Unternehmeredition: Herr Gode, im Unternehmeredition Musterdepot wurde der Alpha Star Dividenden in neuester Bestandsaufnahme vom langmonatigen Platz eins in der Gesamtperformance verdrängt – vom Bantleon Select Infrastructure, etwas der Definition nach ziemlich Konservativem. Wie überrascht
sind Sie?

Felix Gode: Ich bin überhaupt nicht überrascht.

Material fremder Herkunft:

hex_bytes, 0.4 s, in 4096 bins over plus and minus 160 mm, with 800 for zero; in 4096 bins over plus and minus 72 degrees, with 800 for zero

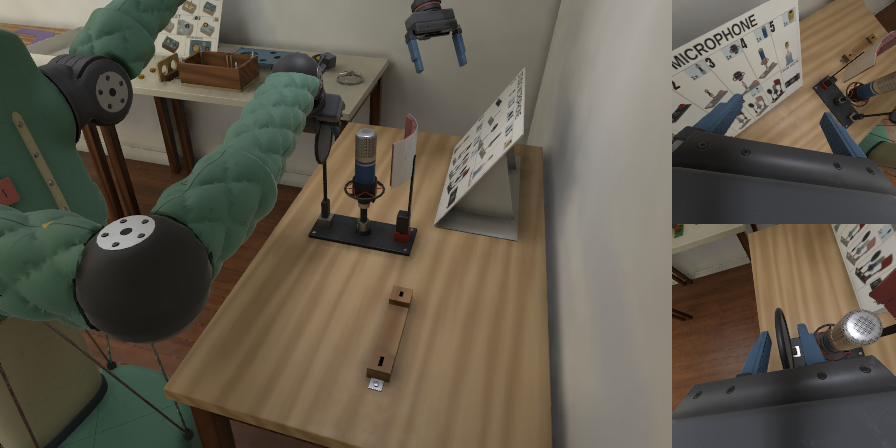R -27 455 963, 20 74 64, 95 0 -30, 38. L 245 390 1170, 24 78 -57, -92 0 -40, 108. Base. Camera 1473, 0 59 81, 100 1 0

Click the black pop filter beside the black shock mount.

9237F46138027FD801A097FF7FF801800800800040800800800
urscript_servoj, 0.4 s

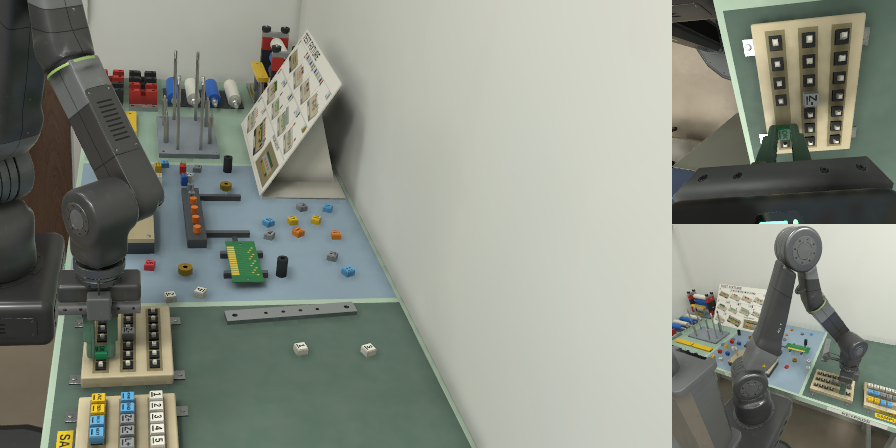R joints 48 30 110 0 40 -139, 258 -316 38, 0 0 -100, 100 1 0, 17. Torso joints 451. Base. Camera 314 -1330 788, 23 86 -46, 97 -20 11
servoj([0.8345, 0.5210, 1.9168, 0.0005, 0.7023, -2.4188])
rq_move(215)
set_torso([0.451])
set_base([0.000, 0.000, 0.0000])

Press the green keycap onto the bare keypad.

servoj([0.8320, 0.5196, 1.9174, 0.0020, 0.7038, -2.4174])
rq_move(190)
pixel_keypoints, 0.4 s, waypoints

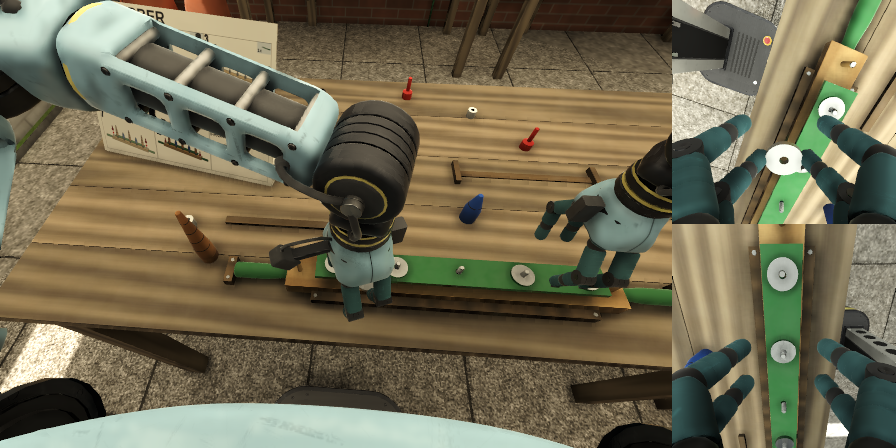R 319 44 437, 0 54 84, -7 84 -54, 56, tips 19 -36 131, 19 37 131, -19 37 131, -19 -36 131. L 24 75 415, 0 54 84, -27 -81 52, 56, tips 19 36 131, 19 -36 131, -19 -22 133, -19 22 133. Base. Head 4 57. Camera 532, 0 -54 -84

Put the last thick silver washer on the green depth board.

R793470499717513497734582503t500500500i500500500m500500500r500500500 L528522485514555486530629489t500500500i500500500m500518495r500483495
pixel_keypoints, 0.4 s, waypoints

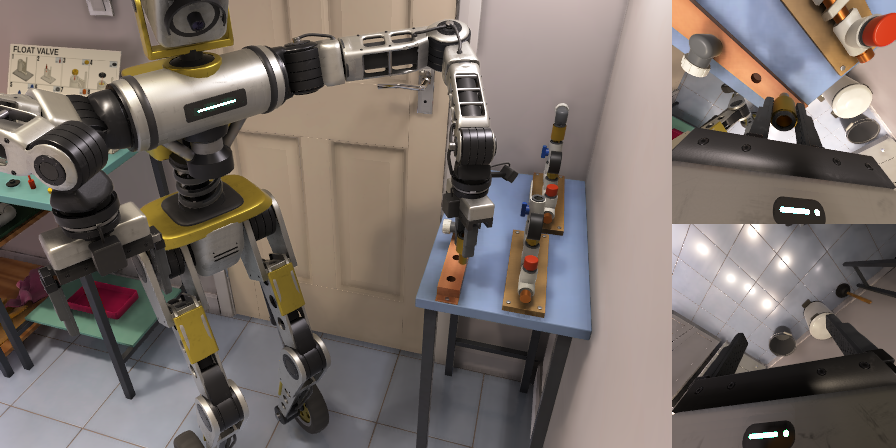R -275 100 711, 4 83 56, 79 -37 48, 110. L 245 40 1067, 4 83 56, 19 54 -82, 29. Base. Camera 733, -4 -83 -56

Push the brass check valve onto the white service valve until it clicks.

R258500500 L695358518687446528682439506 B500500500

Konservativ ausgerichtete Aktienfonds sollten in der aktuellen Abschwungphase an den Börsen besser abschneiden als offensiver ausgerichtete Produkte. Hingegen ist bei letzteren davon auszugehen, dass diese in aufwärtsgerichteten Börsenphasen deutlich höhere Renditen generieren. Angesichts der Tatsache, dass die Börsen langfristig noch immer gestiegen sind und dies aller Wahrscheinlichkeit nach auch über die kommenden Jahrhunderte tun werden, bin ich ein Anhänger von Strategien, die auf langfristige Renditemaximierung ausgerichtet sind. Der Preis, den man für langfristige Überrenditen bezahlen muss, ist aber Volatilität. Wer damit  leben kann, dürfte auf Sicht deutlich besser abschneiden.

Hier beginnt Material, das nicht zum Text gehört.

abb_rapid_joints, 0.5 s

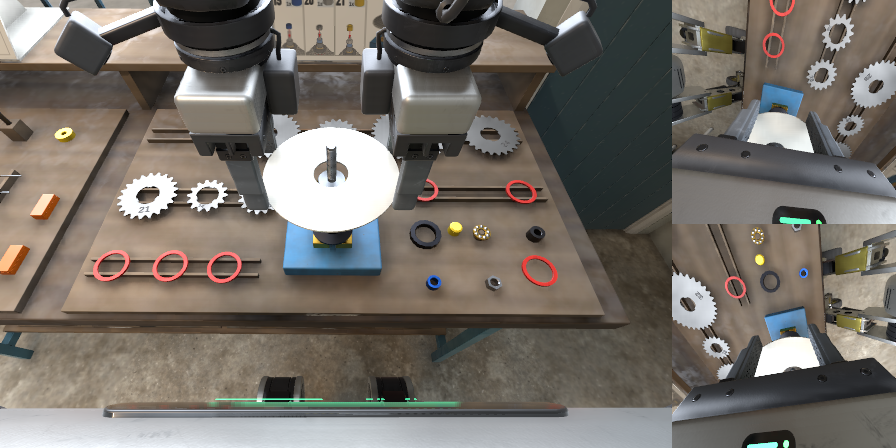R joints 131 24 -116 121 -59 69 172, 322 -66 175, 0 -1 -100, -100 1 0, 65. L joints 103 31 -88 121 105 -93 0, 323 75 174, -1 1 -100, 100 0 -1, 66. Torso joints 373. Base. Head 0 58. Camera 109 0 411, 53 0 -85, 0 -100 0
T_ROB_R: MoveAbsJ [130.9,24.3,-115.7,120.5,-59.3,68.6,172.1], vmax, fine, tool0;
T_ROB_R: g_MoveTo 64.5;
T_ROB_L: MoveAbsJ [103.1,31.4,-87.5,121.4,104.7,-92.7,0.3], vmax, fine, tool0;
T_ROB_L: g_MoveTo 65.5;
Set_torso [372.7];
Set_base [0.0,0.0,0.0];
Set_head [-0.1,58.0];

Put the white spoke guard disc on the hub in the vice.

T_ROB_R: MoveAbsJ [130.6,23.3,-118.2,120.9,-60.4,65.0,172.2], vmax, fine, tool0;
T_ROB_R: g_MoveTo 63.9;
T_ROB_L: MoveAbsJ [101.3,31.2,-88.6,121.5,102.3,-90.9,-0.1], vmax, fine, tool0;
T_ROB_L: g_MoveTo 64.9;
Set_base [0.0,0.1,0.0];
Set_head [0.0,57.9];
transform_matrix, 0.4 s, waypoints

Der Alpha Star Dividenden schüttet quartalsweise aus. Hat das einen ­besonderen Hintergrund? An wen richtet sich eine solche Ausschüttungsfrequenz?

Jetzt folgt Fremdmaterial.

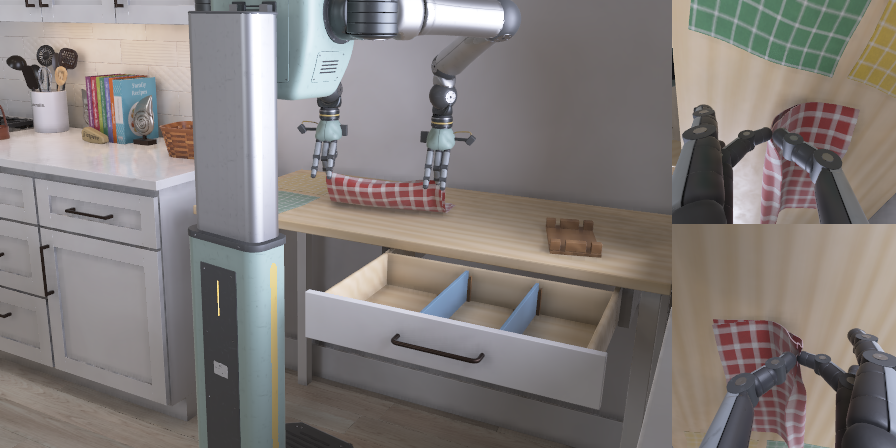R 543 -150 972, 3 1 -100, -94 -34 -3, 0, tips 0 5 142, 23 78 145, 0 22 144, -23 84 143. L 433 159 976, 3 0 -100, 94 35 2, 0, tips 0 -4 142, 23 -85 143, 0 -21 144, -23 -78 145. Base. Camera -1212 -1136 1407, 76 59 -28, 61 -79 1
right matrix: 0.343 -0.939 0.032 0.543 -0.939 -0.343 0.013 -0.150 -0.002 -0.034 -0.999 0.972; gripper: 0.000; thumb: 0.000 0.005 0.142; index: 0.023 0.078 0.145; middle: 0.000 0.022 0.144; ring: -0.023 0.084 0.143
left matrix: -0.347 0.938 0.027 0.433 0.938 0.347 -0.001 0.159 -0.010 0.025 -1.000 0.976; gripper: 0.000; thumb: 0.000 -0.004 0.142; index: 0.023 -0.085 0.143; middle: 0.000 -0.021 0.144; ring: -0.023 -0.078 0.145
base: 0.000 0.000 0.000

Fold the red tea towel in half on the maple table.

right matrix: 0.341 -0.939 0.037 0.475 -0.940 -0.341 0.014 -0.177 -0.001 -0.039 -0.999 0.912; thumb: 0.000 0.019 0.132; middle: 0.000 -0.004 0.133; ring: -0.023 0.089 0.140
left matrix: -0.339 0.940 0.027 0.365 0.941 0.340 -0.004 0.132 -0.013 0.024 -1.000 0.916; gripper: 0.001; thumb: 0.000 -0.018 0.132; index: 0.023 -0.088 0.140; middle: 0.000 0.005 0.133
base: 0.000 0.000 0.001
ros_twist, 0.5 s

Die quartalsweisen Ausschüttungen in Höhe von 1% sind für alle geeignet, die für sich ein passives Einkommen generieren möchten. Interessant ist das zum Beispiel für Unternehmer im Nachgang eines Exits oder einer Nachfolgeregelung, die mit den erzielten Erlösen ein ste­tiges Einkommen generieren wollen. Der in Deutschland übliche jährliche Ausschüttungsrhythmus ist dafür allerdings eher ungeeignet; daher schüttet der Alpha Star Dividenden quartalsweise aus. Das Interessante dabei: Im Vergleich zu anderen Anlagen, die auch passives Einkommen generieren können, ist bei Aktien zusätzlich die Chance auf Überrenditen vorhanden. Trotz der Ausschüttungen wächst der Kapitalstock also langfristig an.

Geben die Dividendenerträge diesen Cashflow denn her oder gehen Sie gege­benenfalls auch an die Substanz, um eine Ausschüttungskontinuität zu wahren?

Wichtig in diesem Zusammenhang ist, zu wissen, dass der Alpha Star Dividenden nicht auf die klassischen Dividendenaktien wie Telekomunternehmen oder Versorger setzt. Vielmehr steht der Aspekt des Dividendenwachstums im Vordergrund. Der Fonds investiert also in Unternehmen, die aufgrund ihrer Ertragskraft in neue Wachstumspotenziale investieren und gleichzeitig Teile der Gewinne als Dividenden ausschütten können – in steigendem Maße über den Zeitverlauf. Daher werden die Ausschüt­tungen des Fonds nicht immer vollständig durch Dividenden der Depotunternehmen gedeckt, sondern teilweise auch über Veräußerungsgewinne, also realisierte Kursgewinne. In der Summe decken die beiden Komponenten jedoch die Ausschüttungen zu 100% ab, sodass nicht aus der Substanz ausgeschüttet werden muss.

In unserem letzten Gespräch 2021 konnte von einem Krieg um die Ukraine – also innerhalb Europas! – noch keinerlei Rede sein, stattdessen zog sich noch Corona und seine Auswirkungen als Roter Faden durch unser Gespräch. Was hat sich im Fonds seit Februar verändert und warum?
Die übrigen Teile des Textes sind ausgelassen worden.